Forgive Us Our Debts
Posted by Eric (March 21, 2006 at 5:54 pm)
This morning I walked down the block to the local Latin Rite church for Mass and Confession. The Gospel for today was Matthew 18:21-35, the parable of the unforgiving servant.
I wonder why the servant whose massive debt was forgiven was so ready to demand repayment of the debt he was owed by his fellow servant. I would think he’d be walking on air after his interview with the master, whose mercy gave him a new lease on life. But he’s not—somehow, his heart is full of bitterness.
I’d like to speculate that unforgiving servant, far from being filled with gratitude that his debt was forgiven, was filled instead with humiliation at having had to beg for mercy from his master. Perhaps his motive in demanding repayment of his fellow servant’s debt was to effect a plan of repaying the master after all.
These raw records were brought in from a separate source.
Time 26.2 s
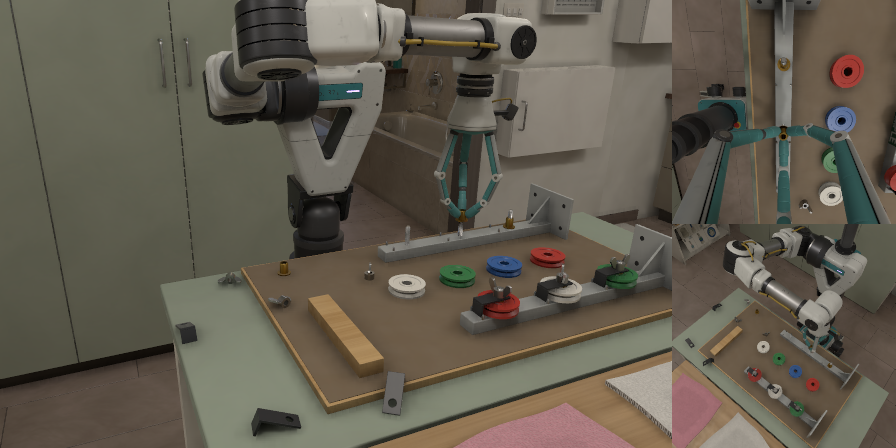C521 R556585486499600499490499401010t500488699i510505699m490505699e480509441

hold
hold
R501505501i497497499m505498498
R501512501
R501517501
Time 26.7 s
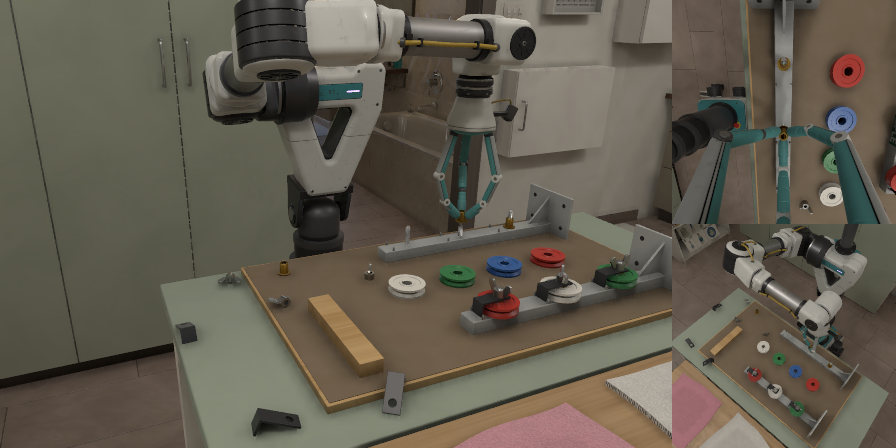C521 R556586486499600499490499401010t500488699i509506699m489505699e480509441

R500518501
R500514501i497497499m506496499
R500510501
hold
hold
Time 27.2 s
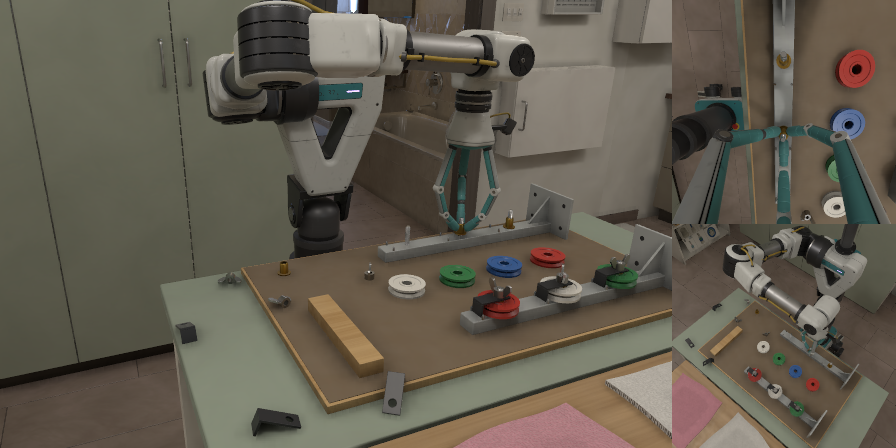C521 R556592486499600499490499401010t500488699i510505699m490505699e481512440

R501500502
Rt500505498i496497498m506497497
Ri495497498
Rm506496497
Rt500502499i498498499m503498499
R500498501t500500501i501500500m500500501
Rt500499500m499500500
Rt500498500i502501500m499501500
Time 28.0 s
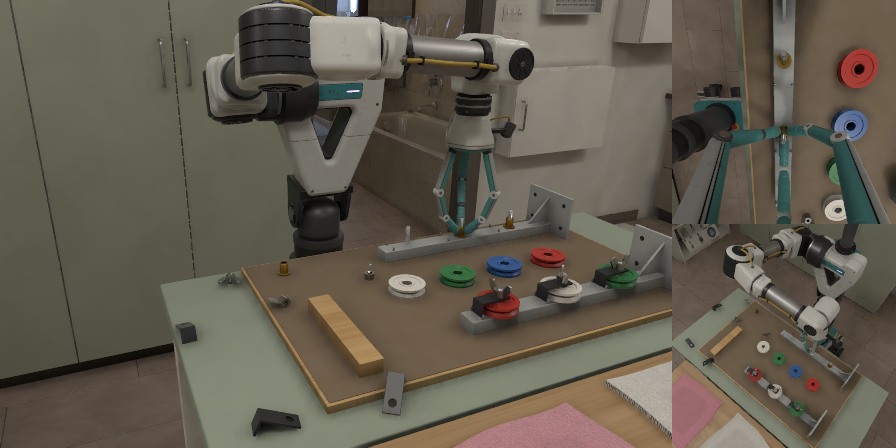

This reading at least seems possible from the text, and I think it’s more satisfying than simply crediting the unforgiving servant with a kind of generic hardness of heart. Moreover, it corresponds to our own struggles with mercy.
Do we really believe that we are forgiven, that our transgressions have been blotted out? Or do we resist God’s mercy? And do we not then take out this sense of shame, unworthiness, and doubt upon others?
Are we unforgiving, because we do not really believe that we have first been forgiven?